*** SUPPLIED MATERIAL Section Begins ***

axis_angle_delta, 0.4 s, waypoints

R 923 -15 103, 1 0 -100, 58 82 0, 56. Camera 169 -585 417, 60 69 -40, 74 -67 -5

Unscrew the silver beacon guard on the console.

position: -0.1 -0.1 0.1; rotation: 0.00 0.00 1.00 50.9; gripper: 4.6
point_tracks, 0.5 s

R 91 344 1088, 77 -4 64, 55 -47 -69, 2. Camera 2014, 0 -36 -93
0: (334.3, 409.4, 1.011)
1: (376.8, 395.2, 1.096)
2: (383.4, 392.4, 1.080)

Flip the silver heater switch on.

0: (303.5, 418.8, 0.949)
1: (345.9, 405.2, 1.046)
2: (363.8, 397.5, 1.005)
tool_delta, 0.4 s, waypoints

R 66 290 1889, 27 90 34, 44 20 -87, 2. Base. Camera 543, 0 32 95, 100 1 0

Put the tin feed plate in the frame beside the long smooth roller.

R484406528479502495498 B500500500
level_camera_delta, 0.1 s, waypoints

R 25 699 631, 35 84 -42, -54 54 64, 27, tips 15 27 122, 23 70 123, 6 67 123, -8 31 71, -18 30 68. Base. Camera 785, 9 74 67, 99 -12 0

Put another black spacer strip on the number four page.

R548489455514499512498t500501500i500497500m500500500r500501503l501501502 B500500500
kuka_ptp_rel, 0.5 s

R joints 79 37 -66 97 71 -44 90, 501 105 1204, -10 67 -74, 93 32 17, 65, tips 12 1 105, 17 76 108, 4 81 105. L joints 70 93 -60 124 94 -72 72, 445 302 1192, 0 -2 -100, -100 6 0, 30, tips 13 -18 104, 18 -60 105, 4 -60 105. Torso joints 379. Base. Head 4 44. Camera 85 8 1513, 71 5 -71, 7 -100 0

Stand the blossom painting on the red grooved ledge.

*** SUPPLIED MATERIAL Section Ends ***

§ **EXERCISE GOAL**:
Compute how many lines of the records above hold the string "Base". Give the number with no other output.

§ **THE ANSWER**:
3